In the world of cryptocurrencies, the market is driven not only by logic or solid fundamentals but also by emotions, expectations, and, above all, manipulation. Every four years, the crypto market cycle follows a repetitive pattern, partly driven by Bitcoin's halving, which creates scarcity, but also by a series of strategies designed to keep small investors in constant uncertainty.

First, let's look at the cryptocurrencies that are presented as "winners" in green charts. These, although unknown to most, capture attention by giving a sense of stability or growth. However, this narrative is frequently designed to redirect investors from losing coins to new projects that seem more attractive. Here comes the role of "FOMO" (fear of missing out): investors, upon seeing green numbers, jump from one coin to another without stopping to analyze, making them easily manipulable pieces on this large financial chessboard.

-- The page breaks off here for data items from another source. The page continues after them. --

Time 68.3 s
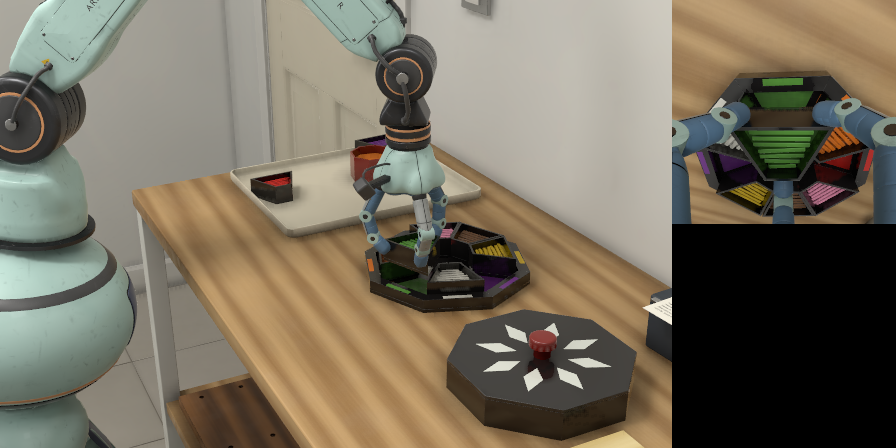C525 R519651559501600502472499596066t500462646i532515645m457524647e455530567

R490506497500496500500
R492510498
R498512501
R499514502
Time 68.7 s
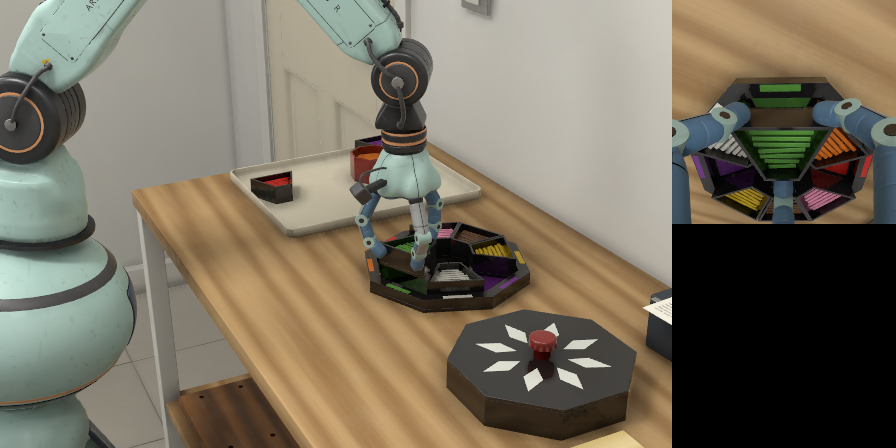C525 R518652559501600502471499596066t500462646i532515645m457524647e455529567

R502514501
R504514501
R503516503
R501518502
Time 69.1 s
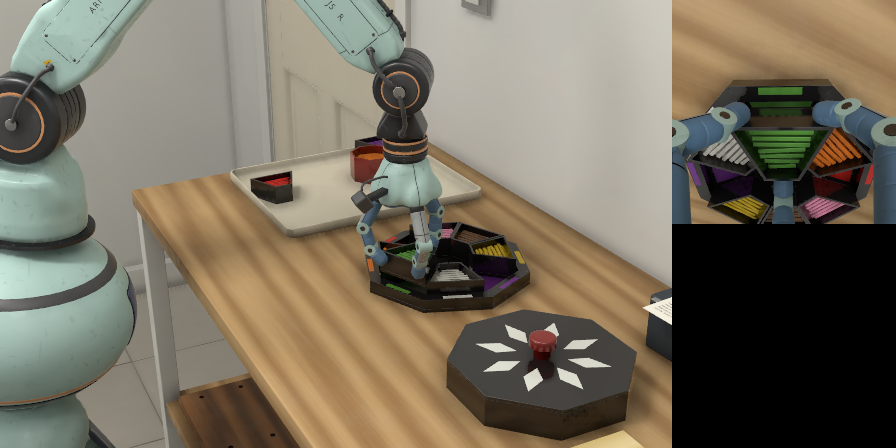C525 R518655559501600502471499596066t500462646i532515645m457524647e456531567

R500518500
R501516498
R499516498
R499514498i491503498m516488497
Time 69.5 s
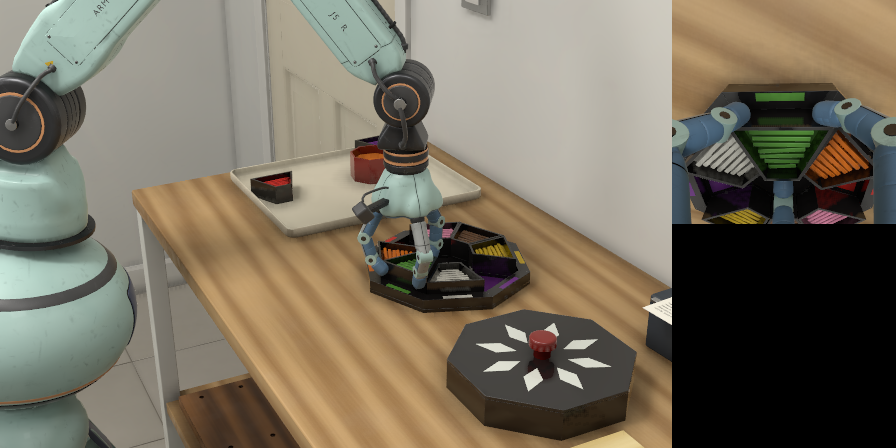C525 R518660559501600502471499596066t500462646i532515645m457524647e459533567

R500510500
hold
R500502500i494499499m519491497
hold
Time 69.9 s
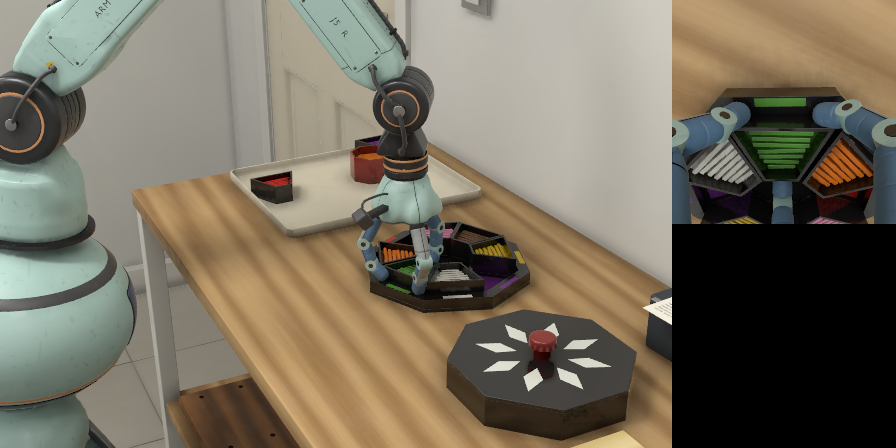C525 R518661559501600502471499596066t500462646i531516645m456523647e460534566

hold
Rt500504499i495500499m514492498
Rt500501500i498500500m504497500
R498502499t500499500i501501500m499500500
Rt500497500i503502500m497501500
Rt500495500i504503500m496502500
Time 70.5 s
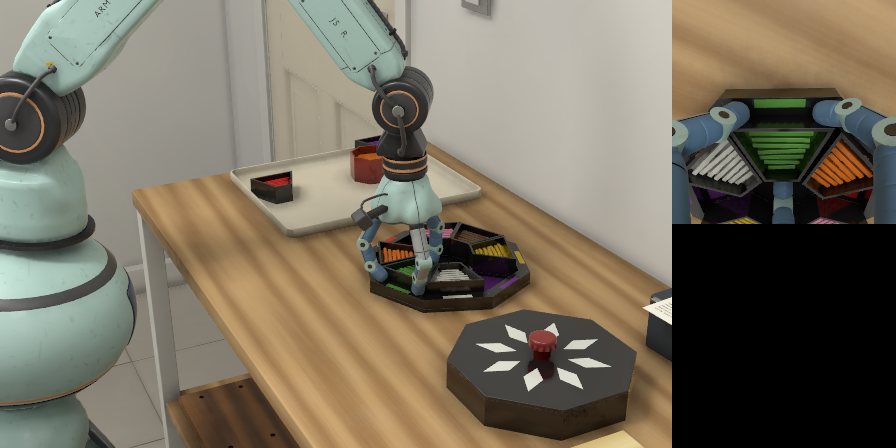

The constant movement of capital between cryptocurrencies is not casual. It is the result of a market that, like energy, is not destroyed but transformed. The losses of many translate into gains for a few, creating a kind of "financial entropy." This concept reflects how money flows chaotically, leaving the most vulnerable at a disadvantage while the "whales" and issuers manipulate prices to maximize their profits.

Throughout these cycles, we have seen time and again how emotions take control: panic sells, enthusiasm buys. And it is here that large investors and issuers gain their advantage. Every four years, the market reinvents itself, but its essence remains: a game of constant movement, where knowledge and patience are the most valuable weapons.